第13回 織田信光の守山城は、徳川家康の祖父が殺された場所でもあった

中日Web「尾張時代の信長をめぐる」過去記事 

2013年1月11日

1555年(弘治元年)4月、叔父信光のおかげでまんまと清須城に入った満20歳の信長。1563年7月に小牧城へ移るまで、8年間の「清須城信長」の時代となります。桶狭間へもこの城から出陣しました。

さてこの「清須城」ですが、「清須」か「清州」かどちらが正しいのでしょうか。清須市ホームページの清洲城施設紹介には以下のように載っていますので、引用しておきます。

きよすの表記について
 「きよす」の表記は、文献その他歴史的にも「清須」「清洲」の両方の記載が見られます。古くは「清須」の表記が多く後に「清洲」の表記が多くなっています。そこで、今回の展示リニューアルに際しては、慶長15年(1610)の『清須越』を境目に清須越以前を「清須」、「清須城」と表記し、それ以降の宿名、町名を「清洲」と表記しています。また、現在の施設固有の名称としては「清洲城」として表記しております。

ということで、信長の時代は清須城となりますが、はたして実際に信長はどちらを使っていたのでしょうか。ちなみに江戸期の1860年に作られた名古屋・大須観音にある文庫の額は「大州文庫」となっていますから、須と州の使い分けルールは昔、今ほど厳密ではなかったのではないかと思います。古文書などでも当て字はよくあることですし。

信長に代わって那古野城に入った信光は、もともと守山城が本拠でした。その守山城ですが、名古屋市守山区市場4-45の宝勝寺が城跡です。矢田川の北側に位置し、西側は崖、北側の竹藪に空堀あとが残っています。広い敷地はかつて城であったことを偲ばせます。寺の北東が一段高くなっておりそこに城址碑が建っていますが、ここは四方なかなかの見晴らしです。当時、物見櫓はきっとここに作られたのでしょう。

あまり知られていませんが、守山城(森山城とも)は歴史的に重要な場所です。というのも信長がまだ満1歳の1535年、当時三河を平定し破竹の勢いだった松平清康(家康の祖父)が大軍をここまで進め、信長の父信秀と戦うべく尾張に深く侵攻してきました。(※現在では清康は織田方と友好関係を結ぶためにやってきたと考えられている)

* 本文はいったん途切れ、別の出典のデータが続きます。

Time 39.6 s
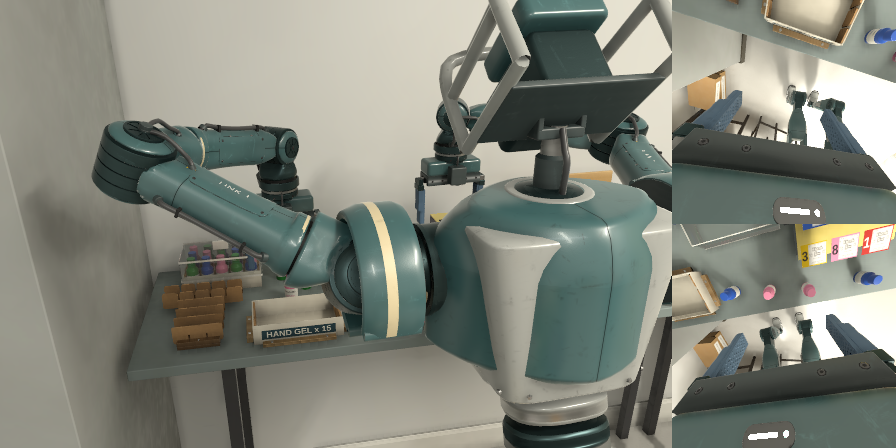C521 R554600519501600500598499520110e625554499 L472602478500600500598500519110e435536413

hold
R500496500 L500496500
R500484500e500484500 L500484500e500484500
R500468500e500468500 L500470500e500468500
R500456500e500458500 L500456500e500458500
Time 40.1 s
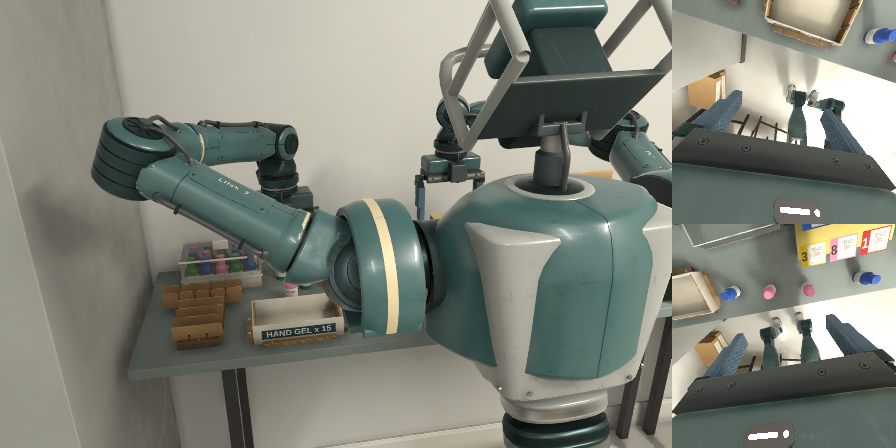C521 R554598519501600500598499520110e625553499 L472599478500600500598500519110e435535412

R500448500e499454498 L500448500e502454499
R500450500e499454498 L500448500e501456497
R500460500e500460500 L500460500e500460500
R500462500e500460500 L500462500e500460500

信光はこの時、自分の守山城を奪われてしまいます。清康は尾張を支配下に置きつつあったのです。ところが清康はこの城で、突然家臣に暗殺されてしまいます。まだ24歳の若さでした(この事件は守山崩れとよばれています)。(現在では清康の功績と呼ばれるものは資料がなく、阿部大倉のクーデターとも考えられている)

清康の死により、三河の情勢は一気に流動化し、やがて今川義元が勢力を拡げます。もし清康が生きていたら、もし信秀を討っていたら、わずか1歳の信長も、まだ生まれていない秀吉も、そしてやはりまだ生まれていない家康も運命は大きく変わり、歴史は書き換えられていたでしょう。そんな清康を弔う寺が守山城の跡に1637(寛永14)年創建した宝勝寺です。

守山城ではこのあと、さらに様々な出来事が起こりますがそれはまた次回に。